LINTPDF_SECRET_KEYyes in productionSigns viewer JWTs and share-link tokens. Production refuses to boot with the default 'change-me-in-production' value. Generate with openssl rand -hex 32.
LINTPDF_ENVIRONMENToptionalOne of production (default), staging, development. Dev mode bypasses the secret-key + CORS hard-fails so local hacking works.
LINTPDF_CORS_ALLOW_ORIGINSoptionalComma-separated origin allowlist for browser callers. Defaults to https://lintpdf.com,https://app.lintpdf.com — set to your origin(s). Production refuses '*'.
LINTPDF_DATABASE_URLyesPostgreSQL connection string. Engine tables run via Alembic on first boot.
LINTPDF_REDIS_URLyesRedis used for rate limiting + tile-warming locks.
LINTPDF_GPU_INFERENCE_URLoptionalPoint at the AI inference service if running with AI features. Without it, AI analyzers self-skip.
S3_* / LINTPDF_S3_*yes if using object storageR2 / S3 credentials for PDF + report storage.
LINTPDF_CLAMAV_URLoptionalIf set, every upload is scanned.
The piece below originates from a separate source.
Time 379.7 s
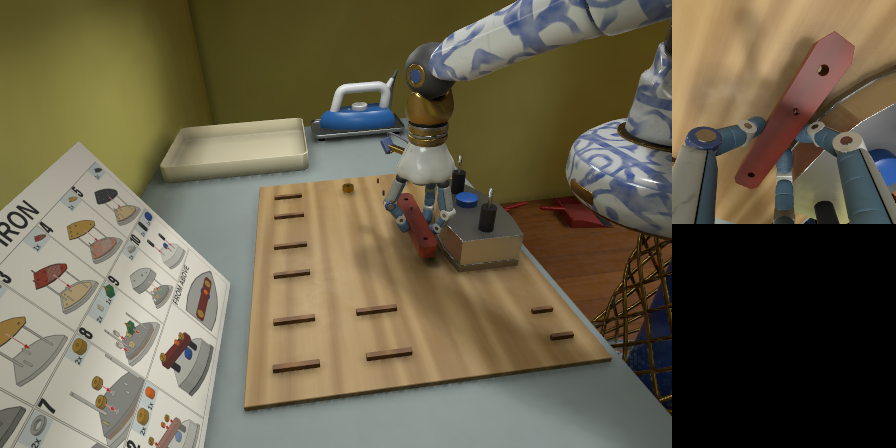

Best-effort fail-open by default (set LINTPDF_CLAMAV_REQUIRED=1 to fail-closed).
LINTPDF_AUTH_MODEoptionalrequired (default) — every tenant-scoped route requires a valid API key. open — bypass API key checks and inject a built-in OSS sentinel tenant. Use only when access is gated upstream (e.g. behind your own auth gateway) or on a demo box.

Boot a server (pip)

# Install from PyPI
pip install lintpdf

# Or pin to a specific git ref:
#   pip install "lintpdf @ git+https://github.com/printwithsynergy/lint-pdf.git@main"

# Minimum viable env
export LINTPDF_SAAS_MODE=false
export LINTPDF_SECRET_KEY=$(openssl rand -hex 32)
export LINTPDF_DATABASE_URL=postgresql://user:pass@localhost/lintpdf
export LINTPDF_REDIS_URL=redis://localhost:6379/0
export LINTPDF_CORS_ALLOW_ORIGINS=https://your-app.example.com

# Run
uvicorn lintpdf.api.app:create_app --factory --host 0.0.0.0 --port 8000

Verify:

curl http://localhost:8000/ready
# {"status":"ok","database":"connected","redis":"connected"}

Boot the full stack (docker-compose)

The repo ships a docker-compose.yml that wires the engine + Postgres + Redis + ClamAV + a Celery worker + beat:

git clone https://github.com/printwithsynergy/lint-pdf.git
cd lint-pdf
docker compose up -d

# Once /ready returns 200:
curl http://localhost:8000/ready

Volume-mount your own LINTPDF_* env file via --env-file; the default compose file uses dev-friendly placeholders.

Production topology

A production deployment runs the engine as multiple processes behind a load balancer:

                    ┌────────────────────┐
                    │   ALB / nginx      │
                    └──────────┬─────────┘
                               │
        ┌──────────────────────┼──────────────────────┐
        │                      │                      │
┌───────┴──────┐      ┌───────┴────────┐      ┌──────┴──────┐
│ uvicorn API  │  ×N  │ celery worker  │  ×M  │ celery beat │  ×1
│ (FastAPI)    │      │ (analyzers)    │      │ (timers)    │
└──────┬───────┘      └───────┬────────┘      └─────┬───────┘
       │                      │                     │
       └──────────────────────┴─────────────────────┘
                              │
              ┌───────────────┼───────────────┐
              │               │               │
        ┌─────┴─────┐  ┌──────┴─────┐  ┌─────┴───────┐
        │  Postgres │  │   Redis    │  │  S3 / R2    │
        └───────────┘  └────────────┘  └─────────────┘

Sizing notes:

  • Each uvicorn worker holds an SQLAlchemy pool (default 5 + 10 overflow). With Postgres max_connections=100, leave headroom for migrations + Celery + admin sessions; route through PgBouncer if you scale past ~3 API replicas.
  • Celery worker concurrency defaults to 8 prefork workers per process. Each worker can saturate one CPU during analyzer dispatch, so size pods with one CPU per concurrency slot.
  • Analyzer memory budget is dominated by page rasterization: a 20 MB PDF with a 12 MB page can briefly use 800 MB before garbage collection. Provision 2 GB RAM per worker conservatively.

Optional sidecars

SidecarImagePurpose
veraPDFthinkneverland/railway-verapdfFull PDF/A and PDF/X-4 conformance validation. Without it, lintpdf.conformance emits a single advisory marker.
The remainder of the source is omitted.